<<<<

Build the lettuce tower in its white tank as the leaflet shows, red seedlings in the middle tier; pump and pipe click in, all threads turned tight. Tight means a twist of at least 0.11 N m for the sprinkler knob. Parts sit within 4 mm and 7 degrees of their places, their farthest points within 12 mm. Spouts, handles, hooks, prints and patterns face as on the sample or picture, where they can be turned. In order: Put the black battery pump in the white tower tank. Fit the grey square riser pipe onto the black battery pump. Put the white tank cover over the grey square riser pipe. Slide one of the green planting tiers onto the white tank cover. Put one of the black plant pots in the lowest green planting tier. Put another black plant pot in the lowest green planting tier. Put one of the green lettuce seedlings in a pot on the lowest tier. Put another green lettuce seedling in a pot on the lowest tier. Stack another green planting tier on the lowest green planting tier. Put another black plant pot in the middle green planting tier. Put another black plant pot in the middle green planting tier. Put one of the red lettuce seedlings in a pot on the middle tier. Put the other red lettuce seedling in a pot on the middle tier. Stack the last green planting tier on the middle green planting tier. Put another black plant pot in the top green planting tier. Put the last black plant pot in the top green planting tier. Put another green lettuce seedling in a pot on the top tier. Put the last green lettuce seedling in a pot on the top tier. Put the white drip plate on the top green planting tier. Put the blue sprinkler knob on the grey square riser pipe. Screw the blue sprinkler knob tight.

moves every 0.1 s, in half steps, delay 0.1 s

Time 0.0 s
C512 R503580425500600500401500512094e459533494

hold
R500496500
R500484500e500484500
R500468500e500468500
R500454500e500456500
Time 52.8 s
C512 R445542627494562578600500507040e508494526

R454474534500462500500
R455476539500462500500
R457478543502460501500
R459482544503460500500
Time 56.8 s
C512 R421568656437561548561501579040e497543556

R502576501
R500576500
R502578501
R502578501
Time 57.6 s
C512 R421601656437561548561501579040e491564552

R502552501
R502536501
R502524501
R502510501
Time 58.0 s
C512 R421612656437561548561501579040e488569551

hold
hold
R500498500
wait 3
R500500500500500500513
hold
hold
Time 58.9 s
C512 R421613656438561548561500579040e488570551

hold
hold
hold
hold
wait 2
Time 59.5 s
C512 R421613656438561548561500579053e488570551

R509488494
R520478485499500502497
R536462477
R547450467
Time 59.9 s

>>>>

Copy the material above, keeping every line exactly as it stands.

Build the lettuce tower in its white tank as the leaflet shows, red seedlings in the middle tier; pump and pipe click in, all threads turned tight. Tight means a twist of at least 0.11 N m for the sprinkler knob. Parts sit within 4 mm and 7 degrees of their places, their farthest points within 12 mm. Spouts, handles, hooks, prints and patterns face as on the sample or picture, where they can be turned. In order: Put the black battery pump in the white tower tank. Fit the grey square riser pipe onto the black battery pump. Put the white tank cover over the grey square riser pipe. Slide one of the green planting tiers onto the white tank cover. Put one of the black plant pots in the lowest green planting tier. Put another black plant pot in the lowest green planting tier. Put one of the green lettuce seedlings in a pot on the lowest tier. Put another green lettuce seedling in a pot on the lowest tier. Stack another green planting tier on the lowest green planting tier. Put another black plant pot in the middle green planting tier. Put another black plant pot in the middle green planting tier. Put one of the red lettuce seedlings in a pot on the middle tier. Put the other red lettuce seedling in a pot on the middle tier. Stack the last green planting tier on the middle green planting tier. Put another black plant pot in the top green planting tier. Put the last black plant pot in the top green planting tier. Put another green lettuce seedling in a pot on the top tier. Put the last green lettuce seedling in a pot on the top tier. Put the white drip plate on the top green planting tier. Put the blue sprinkler knob on the grey square riser pipe. Screw the blue sprinkler knob tight.

moves every 0.1 s, in half steps, delay 0.1 s

Time 0.0 s
C512 R503580425500600500401500512094e459533494

hold
R500496500
R500484500e500484500
R500468500e500468500
R500454500e500456500
Time 52.8 s
C512 R445542627494562578600500507040e508494526

R454474534500462500500
R455476539500462500500
R457478543502460501500
R459482544503460500500
Time 56.8 s
C512 R421568656437561548561501579040e497543556

R502576501
R500576500
R502578501
R502578501
Time 57.6 s
C512 R421601656437561548561501579040e491564552

R502552501
R502536501
R502524501
R502510501
Time 58.0 s
C512 R421612656437561548561501579040e488569551

hold
hold
R500498500
wait 3
R500500500500500500513
hold
hold
Time 58.9 s
C512 R421613656438561548561500579040e488570551

hold
hold
hold
hold
wait 2
Time 59.5 s
C512 R421613656438561548561500579053e488570551

R509488494
R520478485499500502497
R536462477
R547450467
Time 59.9 s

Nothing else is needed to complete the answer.